Palestinians in the West Bank are subject to Israeli military courts, which offer them little chance for justice, writes Jillian Kestler-D'Amours.
Israeli border guards detain a Palestinian protestors outside Israel's Ofer prison near Ramallah on February 28, 2013 following protests in support of hunger-striking Palestinians in Israeli prisons. Israel's health ministry said the cause of a Palestinian prisoner's death remains unclear following tests on samples from his body, after Palestinian charges he was tortured in detention. AFP PHOTO/ABBAS MOMANI        (Photo credit should read ABBAS MOMANI/AFP/Getty Images)

OFER PRISON, West Bank — Dozens of Palestinian men and women are caged in behind a grey metal fence topped with barbed wire. Some pace back and forth. Others sit on benches in silence. A group huddles together, whispering quietly.
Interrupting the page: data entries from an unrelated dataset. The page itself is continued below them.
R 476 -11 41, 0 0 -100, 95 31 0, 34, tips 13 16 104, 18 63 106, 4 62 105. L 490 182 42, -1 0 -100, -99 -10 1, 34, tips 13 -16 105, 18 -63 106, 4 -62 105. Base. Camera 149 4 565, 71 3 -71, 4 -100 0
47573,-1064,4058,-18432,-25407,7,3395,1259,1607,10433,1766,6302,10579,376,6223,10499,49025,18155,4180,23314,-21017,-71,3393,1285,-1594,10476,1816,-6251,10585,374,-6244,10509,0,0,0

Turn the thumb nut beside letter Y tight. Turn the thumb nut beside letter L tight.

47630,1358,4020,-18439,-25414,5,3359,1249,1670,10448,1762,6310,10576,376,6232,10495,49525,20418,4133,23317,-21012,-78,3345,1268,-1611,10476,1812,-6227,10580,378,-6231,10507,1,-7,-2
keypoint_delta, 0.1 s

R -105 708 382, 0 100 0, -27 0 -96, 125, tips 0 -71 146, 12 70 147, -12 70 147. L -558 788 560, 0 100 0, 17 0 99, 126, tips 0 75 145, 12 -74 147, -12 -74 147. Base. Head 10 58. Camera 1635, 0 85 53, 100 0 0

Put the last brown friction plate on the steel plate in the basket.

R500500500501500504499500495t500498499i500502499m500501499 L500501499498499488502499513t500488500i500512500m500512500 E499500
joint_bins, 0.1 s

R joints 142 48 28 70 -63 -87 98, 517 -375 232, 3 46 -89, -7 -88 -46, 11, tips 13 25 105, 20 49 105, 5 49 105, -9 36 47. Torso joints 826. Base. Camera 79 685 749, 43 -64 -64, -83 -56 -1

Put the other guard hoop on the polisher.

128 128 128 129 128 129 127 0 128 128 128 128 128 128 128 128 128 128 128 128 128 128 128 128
Each face is painted with a look of concern and uncertainty.

This is Ofer military court, and these men and women are waiting anxiously to see their loved ones, Palestinian detainees who will soon have hearings in the beige trailers serving as courtrooms on this Israeli military base.

“If we review the procedures in these military courts, it’s very hard to say that they follow fair-trial standards,” explained Sahar Francis, director of Addameer, a Ramallah-based organization supporting Palestinian prisoner rights.
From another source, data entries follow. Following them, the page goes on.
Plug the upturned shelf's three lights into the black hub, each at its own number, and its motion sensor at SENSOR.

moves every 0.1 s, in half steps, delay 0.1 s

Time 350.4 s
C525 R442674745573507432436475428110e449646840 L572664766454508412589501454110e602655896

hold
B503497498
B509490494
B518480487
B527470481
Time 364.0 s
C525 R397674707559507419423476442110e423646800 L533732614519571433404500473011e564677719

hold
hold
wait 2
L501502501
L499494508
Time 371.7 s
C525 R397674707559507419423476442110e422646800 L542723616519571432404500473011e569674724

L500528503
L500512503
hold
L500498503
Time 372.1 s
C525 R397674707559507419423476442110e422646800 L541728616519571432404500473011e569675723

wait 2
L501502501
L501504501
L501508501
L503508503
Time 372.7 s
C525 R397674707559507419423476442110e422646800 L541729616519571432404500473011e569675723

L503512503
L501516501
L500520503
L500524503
Most Palestinian detainees brought to Ofer spend only a few minutes in front of a judge — an Israeli army officer, either on active or reserve duty. Wearing brown Israeli prison uniforms and shackled at their hands and feet, the prisoners' hearings are held entirely in Hebrew, with translations to and from Arabic by Israeli soldiers.

“The translation in these courts is not professional. There’s a problem with evidential procedures and the fact that they rely on secret materials. These are not fair trials,” Francis told Al-Monitor.

“Since the beginning of the occupation in 1967, when Israel immediately founded the military orders, which also established the military courts, they started to define all political activities in the occupied territories as illegal, including political parties, demonstrations, even publishing certain books.”

Over 3,000 military orders govern Palestinians

In recent weeks, people have protested in cities and villages across Palestine in solidarity with the over 4,500 Palestinian prisoners currently held in Israeli prisons. According to Addameer, Israel has detained approximately 800,000 Palestinians — or 20% of the total Palestinian population — since 1967.

All Palestinians living under occupation are subject to Israeli military laws, a set of over 3,000 military orders governing every facet of their daily life. Israeli military courts were first set up in 1970 under the Security Provisions Order (SPO), also known as military order 378.

The SPO, which serves as the criminal code for the West Bank up to this day, outlines the courts’ jurisdiction, arrest and detention procedures for Palestinian suspects and suggests punishment for crimes.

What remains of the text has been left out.